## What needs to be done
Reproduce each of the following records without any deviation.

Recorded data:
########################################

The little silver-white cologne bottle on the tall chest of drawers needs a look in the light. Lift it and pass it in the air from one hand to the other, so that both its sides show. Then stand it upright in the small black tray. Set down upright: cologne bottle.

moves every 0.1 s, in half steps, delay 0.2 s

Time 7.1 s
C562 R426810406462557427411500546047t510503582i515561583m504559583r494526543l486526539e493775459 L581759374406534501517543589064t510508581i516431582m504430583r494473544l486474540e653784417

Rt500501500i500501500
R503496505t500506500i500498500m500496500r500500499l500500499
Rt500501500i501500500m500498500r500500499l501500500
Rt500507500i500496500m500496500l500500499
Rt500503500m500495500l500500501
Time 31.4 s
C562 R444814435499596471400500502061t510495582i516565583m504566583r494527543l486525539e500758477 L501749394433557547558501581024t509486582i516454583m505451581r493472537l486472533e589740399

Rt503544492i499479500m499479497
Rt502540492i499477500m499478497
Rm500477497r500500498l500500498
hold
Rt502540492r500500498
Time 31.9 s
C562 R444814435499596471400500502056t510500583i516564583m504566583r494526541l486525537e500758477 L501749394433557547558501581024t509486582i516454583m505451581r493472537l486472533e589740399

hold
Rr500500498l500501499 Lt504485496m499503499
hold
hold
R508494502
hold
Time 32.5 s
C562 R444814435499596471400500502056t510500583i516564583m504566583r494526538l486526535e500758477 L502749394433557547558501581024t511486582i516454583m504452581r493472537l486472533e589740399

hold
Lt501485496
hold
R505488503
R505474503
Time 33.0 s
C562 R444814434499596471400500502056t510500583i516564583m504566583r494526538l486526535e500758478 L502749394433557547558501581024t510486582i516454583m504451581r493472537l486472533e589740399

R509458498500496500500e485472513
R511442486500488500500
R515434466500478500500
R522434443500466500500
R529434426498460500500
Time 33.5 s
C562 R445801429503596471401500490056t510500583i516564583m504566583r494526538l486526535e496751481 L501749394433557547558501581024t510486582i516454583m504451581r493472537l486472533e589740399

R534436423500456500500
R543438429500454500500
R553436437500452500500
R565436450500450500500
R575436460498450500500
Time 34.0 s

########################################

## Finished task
The little silver-white cologne bottle on the tall chest of drawers needs a look in the light. Lift it and pass it in the air from one hand to the other, so that both its sides show. Then stand it upright in the small black tray. Set down upright: cologne bottle.

moves every 0.1 s, in half steps, delay 0.2 s

Time 7.1 s
C562 R426810406462557427411500546047t510503582i515561583m504559583r494526543l486526539e493775459 L581759374406534501517543589064t510508581i516431582m504430583r494473544l486474540e653784417

Rt500501500i500501500
R503496505t500506500i500498500m500496500r500500499l500500499
Rt500501500i501500500m500498500r500500499l501500500
Rt500507500i500496500m500496500l500500499
Rt500503500m500495500l500500501
Time 31.4 s
C562 R444814435499596471400500502061t510495582i516565583m504566583r494527543l486525539e500758477 L501749394433557547558501581024t509486582i516454583m505451581r493472537l486472533e589740399

Rt503544492i499479500m499479497
Rt502540492i499477500m499478497
Rm500477497r500500498l500500498
hold
Rt502540492r500500498
Time 31.9 s
C562 R444814435499596471400500502056t510500583i516564583m504566583r494526541l486525537e500758477 L501749394433557547558501581024t509486582i516454583m505451581r493472537l486472533e589740399

hold
Rr500500498l500501499 Lt504485496m499503499
hold
hold
R508494502
hold
Time 32.5 s
C562 R444814435499596471400500502056t510500583i516564583m504566583r494526538l486526535e500758477 L502749394433557547558501581024t511486582i516454583m504452581r493472537l486472533e589740399

hold
Lt501485496
hold
R505488503
R505474503
Time 33.0 s
C562 R444814434499596471400500502056t510500583i516564583m504566583r494526538l486526535e500758478 L502749394433557547558501581024t510486582i516454583m504451581r493472537l486472533e589740399

R509458498500496500500e485472513
R511442486500488500500
R515434466500478500500
R522434443500466500500
R529434426498460500500
Time 33.5 s
C562 R445801429503596471401500490056t510500583i516564583m504566583r494526538l486526535e496751481 L501749394433557547558501581024t510486582i516454583m504451581r493472537l486472533e589740399

R534436423500456500500
R543438429500454500500
R553436437500452500500
R565436450500450500500
R575436460498450500500
Time 34.0 s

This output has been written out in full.